You’ve got me under a spell.
It’s like you’ve taken over my mind, like I’m in a trance. Everywhere I look, there you are, with those big brown eyes and that pearly white smile. When I’m not with you, my mind goes blank. It’s like nothing else in the world matter but you.
I long for your touch. I stand there, silently praying your hand will accidentally brush against mine. I want nothing more than to be embraced by your strong arms, and never leave. I want nothing more than to hear that infectious laugh. Sometimes I go back and think about the way your head would fall back and the cute way you would squint your eyes whenever I made a stupid and corny joke.

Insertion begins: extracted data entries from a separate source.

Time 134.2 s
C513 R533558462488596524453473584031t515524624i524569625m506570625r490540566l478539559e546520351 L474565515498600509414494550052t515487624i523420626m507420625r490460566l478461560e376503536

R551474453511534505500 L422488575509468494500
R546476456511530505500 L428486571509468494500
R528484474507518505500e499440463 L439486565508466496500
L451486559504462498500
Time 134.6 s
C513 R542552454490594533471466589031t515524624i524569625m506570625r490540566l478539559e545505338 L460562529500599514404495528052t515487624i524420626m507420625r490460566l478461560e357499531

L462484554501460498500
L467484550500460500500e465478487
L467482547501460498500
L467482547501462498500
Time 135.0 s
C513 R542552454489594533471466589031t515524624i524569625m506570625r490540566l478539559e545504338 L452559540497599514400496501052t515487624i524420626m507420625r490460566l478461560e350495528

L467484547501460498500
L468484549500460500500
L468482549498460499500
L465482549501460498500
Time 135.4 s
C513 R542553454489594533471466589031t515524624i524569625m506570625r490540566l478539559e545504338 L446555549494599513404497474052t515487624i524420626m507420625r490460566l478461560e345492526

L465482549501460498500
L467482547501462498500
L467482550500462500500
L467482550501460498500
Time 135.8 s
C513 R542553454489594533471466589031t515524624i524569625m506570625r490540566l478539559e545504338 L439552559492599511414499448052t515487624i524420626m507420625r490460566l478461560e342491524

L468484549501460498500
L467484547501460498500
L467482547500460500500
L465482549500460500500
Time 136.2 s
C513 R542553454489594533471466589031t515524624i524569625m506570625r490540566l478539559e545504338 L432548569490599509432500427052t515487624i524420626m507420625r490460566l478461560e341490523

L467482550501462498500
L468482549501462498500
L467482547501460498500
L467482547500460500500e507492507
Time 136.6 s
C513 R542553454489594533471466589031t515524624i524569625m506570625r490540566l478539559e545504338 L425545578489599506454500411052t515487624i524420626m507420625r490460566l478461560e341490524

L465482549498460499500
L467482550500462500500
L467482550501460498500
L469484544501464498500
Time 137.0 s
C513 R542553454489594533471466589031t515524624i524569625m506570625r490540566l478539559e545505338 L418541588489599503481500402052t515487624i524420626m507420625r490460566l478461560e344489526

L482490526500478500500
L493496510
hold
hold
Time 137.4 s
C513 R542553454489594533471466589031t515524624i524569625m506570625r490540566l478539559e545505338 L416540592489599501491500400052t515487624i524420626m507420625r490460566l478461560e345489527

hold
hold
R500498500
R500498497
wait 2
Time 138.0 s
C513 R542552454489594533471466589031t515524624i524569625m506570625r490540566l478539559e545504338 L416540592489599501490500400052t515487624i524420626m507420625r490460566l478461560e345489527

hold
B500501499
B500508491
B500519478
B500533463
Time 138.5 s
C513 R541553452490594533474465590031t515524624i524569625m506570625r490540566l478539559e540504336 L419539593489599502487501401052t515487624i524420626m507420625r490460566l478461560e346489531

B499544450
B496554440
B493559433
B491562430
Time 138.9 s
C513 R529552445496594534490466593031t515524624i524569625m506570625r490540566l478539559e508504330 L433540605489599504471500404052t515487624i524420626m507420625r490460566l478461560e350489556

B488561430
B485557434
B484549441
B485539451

I think about all the deep conversations we had. I long to have more of them, as you made me feel like I could come to you for anything. I trusted you and you trusted me. Simple. We were each other’s best friend, but also each other’s worst enemy. We had a love/hate relationship, but, we somehow made it work.
You could be stubborn. I could be sassy. You could be an ass. I could be sensitive. We were so wrong for each other but, at the same time, we were so right.
Of course though, there was something in the way. How could you not see it? How could we both be so blind? How could we both walk around looking for happiness, when we were each other’s happiness? How could we let ourselves waste all that time, all that time that we could’ve spent together?
You said you’re not easy.
I said I didn’t want easy.
You said you didn’t deserve me.
I said why couldn’t you let yourself love?
You said you were scared.
Baby, so was I.
You said I deserved better.
But, why couldn’t you understand that I didn’t want better, I wanted you.
I fell for you. You made me feel like the luckiest girl alive. I didn’t care about the consequences. All I wanted was to have you by my side. But, I wasn’t good enough. I wasn’t pretty enough, skinny enough. I wasn’t enough.
You had me under your magic spell, and I fell for all your tricks. And we were alright. Until you realized that your spells worked on others. And you left me in the dust. You turned around, walked away and never looked back. You found happiness in another. You continued to be present in my life, as a friend.
And while you go out using your magic charms, I sit here alone at night thinking of ways to undo the spell you have me under. To let the darkness, take over the light, you left in my life.